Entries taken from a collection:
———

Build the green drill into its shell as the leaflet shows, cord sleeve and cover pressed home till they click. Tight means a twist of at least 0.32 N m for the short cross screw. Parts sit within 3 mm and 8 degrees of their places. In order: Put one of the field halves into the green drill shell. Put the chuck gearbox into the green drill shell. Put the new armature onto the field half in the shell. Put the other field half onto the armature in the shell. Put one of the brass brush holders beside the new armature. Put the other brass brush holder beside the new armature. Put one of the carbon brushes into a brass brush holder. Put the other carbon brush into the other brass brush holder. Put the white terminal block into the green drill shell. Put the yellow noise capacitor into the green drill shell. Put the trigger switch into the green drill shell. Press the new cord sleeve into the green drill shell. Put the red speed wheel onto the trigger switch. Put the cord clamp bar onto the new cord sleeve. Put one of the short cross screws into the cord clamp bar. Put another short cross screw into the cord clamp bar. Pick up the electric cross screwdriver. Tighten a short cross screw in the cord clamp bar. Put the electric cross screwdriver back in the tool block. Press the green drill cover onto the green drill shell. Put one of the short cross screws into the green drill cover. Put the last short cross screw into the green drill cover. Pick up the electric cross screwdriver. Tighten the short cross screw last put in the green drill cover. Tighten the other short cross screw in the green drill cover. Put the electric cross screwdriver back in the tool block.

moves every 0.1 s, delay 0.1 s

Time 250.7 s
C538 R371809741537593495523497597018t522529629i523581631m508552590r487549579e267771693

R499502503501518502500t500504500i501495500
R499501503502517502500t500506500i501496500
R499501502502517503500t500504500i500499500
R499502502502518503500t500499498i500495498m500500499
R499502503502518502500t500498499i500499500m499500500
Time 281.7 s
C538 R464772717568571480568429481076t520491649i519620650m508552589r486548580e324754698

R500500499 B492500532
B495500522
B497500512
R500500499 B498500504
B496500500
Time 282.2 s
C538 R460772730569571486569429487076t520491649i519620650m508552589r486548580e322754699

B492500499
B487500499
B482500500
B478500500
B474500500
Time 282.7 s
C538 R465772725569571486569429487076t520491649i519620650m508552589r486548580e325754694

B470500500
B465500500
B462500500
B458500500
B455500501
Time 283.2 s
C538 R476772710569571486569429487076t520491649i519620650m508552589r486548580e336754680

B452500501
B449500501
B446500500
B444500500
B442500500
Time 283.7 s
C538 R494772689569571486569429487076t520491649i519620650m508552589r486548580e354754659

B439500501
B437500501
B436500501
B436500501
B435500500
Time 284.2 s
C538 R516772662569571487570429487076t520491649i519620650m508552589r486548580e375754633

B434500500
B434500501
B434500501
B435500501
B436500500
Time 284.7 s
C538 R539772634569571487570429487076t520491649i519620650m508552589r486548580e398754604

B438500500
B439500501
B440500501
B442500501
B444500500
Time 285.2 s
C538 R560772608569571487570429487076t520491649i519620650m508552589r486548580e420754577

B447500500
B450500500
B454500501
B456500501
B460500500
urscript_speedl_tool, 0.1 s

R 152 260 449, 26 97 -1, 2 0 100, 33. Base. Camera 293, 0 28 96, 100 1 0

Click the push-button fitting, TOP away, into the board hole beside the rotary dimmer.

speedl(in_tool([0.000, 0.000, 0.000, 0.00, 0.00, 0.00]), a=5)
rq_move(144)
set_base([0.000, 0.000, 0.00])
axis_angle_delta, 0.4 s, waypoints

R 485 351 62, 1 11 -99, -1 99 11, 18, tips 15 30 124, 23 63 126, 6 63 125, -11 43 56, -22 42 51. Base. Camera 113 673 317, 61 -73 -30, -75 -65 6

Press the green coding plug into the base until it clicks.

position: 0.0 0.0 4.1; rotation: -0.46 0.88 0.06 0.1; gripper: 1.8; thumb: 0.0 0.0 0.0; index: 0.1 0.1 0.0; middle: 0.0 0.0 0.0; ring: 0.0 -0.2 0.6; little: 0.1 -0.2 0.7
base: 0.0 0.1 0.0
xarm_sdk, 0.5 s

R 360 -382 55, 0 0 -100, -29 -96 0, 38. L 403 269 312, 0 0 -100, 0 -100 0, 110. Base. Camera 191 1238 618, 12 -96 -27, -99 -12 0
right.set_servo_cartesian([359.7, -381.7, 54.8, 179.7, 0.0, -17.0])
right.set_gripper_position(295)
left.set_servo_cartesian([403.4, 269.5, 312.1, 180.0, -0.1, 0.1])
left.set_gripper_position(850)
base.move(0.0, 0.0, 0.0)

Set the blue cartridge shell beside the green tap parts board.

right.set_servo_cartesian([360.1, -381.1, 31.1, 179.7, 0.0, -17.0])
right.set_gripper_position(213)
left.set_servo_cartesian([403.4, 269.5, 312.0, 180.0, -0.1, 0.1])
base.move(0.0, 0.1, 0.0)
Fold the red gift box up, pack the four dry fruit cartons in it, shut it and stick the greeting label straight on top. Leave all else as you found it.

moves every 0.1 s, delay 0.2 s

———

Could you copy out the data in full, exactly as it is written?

Build the green drill into its shell as the leaflet shows, cord sleeve and cover pressed home till they click. Tight means a twist of at least 0.32 N m for the short cross screw. Parts sit within 3 mm and 8 degrees of their places. In order: Put one of the field halves into the green drill shell. Put the chuck gearbox into the green drill shell. Put the new armature onto the field half in the shell. Put the other field half onto the armature in the shell. Put one of the brass brush holders beside the new armature. Put the other brass brush holder beside the new armature. Put one of the carbon brushes into a brass brush holder. Put the other carbon brush into the other brass brush holder. Put the white terminal block into the green drill shell. Put the yellow noise capacitor into the green drill shell. Put the trigger switch into the green drill shell. Press the new cord sleeve into the green drill shell. Put the red speed wheel onto the trigger switch. Put the cord clamp bar onto the new cord sleeve. Put one of the short cross screws into the cord clamp bar. Put another short cross screw into the cord clamp bar. Pick up the electric cross screwdriver. Tighten a short cross screw in the cord clamp bar. Put the electric cross screwdriver back in the tool block. Press the green drill cover onto the green drill shell. Put one of the short cross screws into the green drill cover. Put the last short cross screw into the green drill cover. Pick up the electric cross screwdriver. Tighten the short cross screw last put in the green drill cover. Tighten the other short cross screw in the green drill cover. Put the electric cross screwdriver back in the tool block.

moves every 0.1 s, delay 0.1 s

Time 250.7 s
C538 R371809741537593495523497597018t522529629i523581631m508552590r487549579e267771693

R499502503501518502500t500504500i501495500
R499501503502517502500t500506500i501496500
R499501502502517503500t500504500i500499500
R499502502502518503500t500499498i500495498m500500499
R499502503502518502500t500498499i500499500m499500500
Time 281.7 s
C538 R464772717568571480568429481076t520491649i519620650m508552589r486548580e324754698

R500500499 B492500532
B495500522
B497500512
R500500499 B498500504
B496500500
Time 282.2 s
C538 R460772730569571486569429487076t520491649i519620650m508552589r486548580e322754699

B492500499
B487500499
B482500500
B478500500
B474500500
Time 282.7 s
C538 R465772725569571486569429487076t520491649i519620650m508552589r486548580e325754694

B470500500
B465500500
B462500500
B458500500
B455500501
Time 283.2 s
C538 R476772710569571486569429487076t520491649i519620650m508552589r486548580e336754680

B452500501
B449500501
B446500500
B444500500
B442500500
Time 283.7 s
C538 R494772689569571486569429487076t520491649i519620650m508552589r486548580e354754659

B439500501
B437500501
B436500501
B436500501
B435500500
Time 284.2 s
C538 R516772662569571487570429487076t520491649i519620650m508552589r486548580e375754633

B434500500
B434500501
B434500501
B435500501
B436500500
Time 284.7 s
C538 R539772634569571487570429487076t520491649i519620650m508552589r486548580e398754604

B438500500
B439500501
B440500501
B442500501
B444500500
Time 285.2 s
C538 R560772608569571487570429487076t520491649i519620650m508552589r486548580e420754577

B447500500
B450500500
B454500501
B456500501
B460500500
urscript_speedl_tool, 0.1 s

R 152 260 449, 26 97 -1, 2 0 100, 33. Base. Camera 293, 0 28 96, 100 1 0

Click the push-button fitting, TOP away, into the board hole beside the rotary dimmer.

speedl(in_tool([0.000, 0.000, 0.000, 0.00, 0.00, 0.00]), a=5)
rq_move(144)
set_base([0.000, 0.000, 0.00])
axis_angle_delta, 0.4 s, waypoints

R 485 351 62, 1 11 -99, -1 99 11, 18, tips 15 30 124, 23 63 126, 6 63 125, -11 43 56, -22 42 51. Base. Camera 113 673 317, 61 -73 -30, -75 -65 6

Press the green coding plug into the base until it clicks.

position: 0.0 0.0 4.1; rotation: -0.46 0.88 0.06 0.1; gripper: 1.8; thumb: 0.0 0.0 0.0; index: 0.1 0.1 0.0; middle: 0.0 0.0 0.0; ring: 0.0 -0.2 0.6; little: 0.1 -0.2 0.7
base: 0.0 0.1 0.0
xarm_sdk, 0.5 s

R 360 -382 55, 0 0 -100, -29 -96 0, 38. L 403 269 312, 0 0 -100, 0 -100 0, 110. Base. Camera 191 1238 618, 12 -96 -27, -99 -12 0
right.set_servo_cartesian([359.7, -381.7, 54.8, 179.7, 0.0, -17.0])
right.set_gripper_position(295)
left.set_servo_cartesian([403.4, 269.5, 312.1, 180.0, -0.1, 0.1])
left.set_gripper_position(850)
base.move(0.0, 0.0, 0.0)

Set the blue cartridge shell beside the green tap parts board.

right.set_servo_cartesian([360.1, -381.1, 31.1, 179.7, 0.0, -17.0])
right.set_gripper_position(213)
left.set_servo_cartesian([403.4, 269.5, 312.0, 180.0, -0.1, 0.1])
base.move(0.0, 0.1, 0.0)
Fold the red gift box up, pack the four dry fruit cartons in it, shut it and stick the greeting label straight on top. Leave all else as you found it.

moves every 0.1 s, delay 0.2 s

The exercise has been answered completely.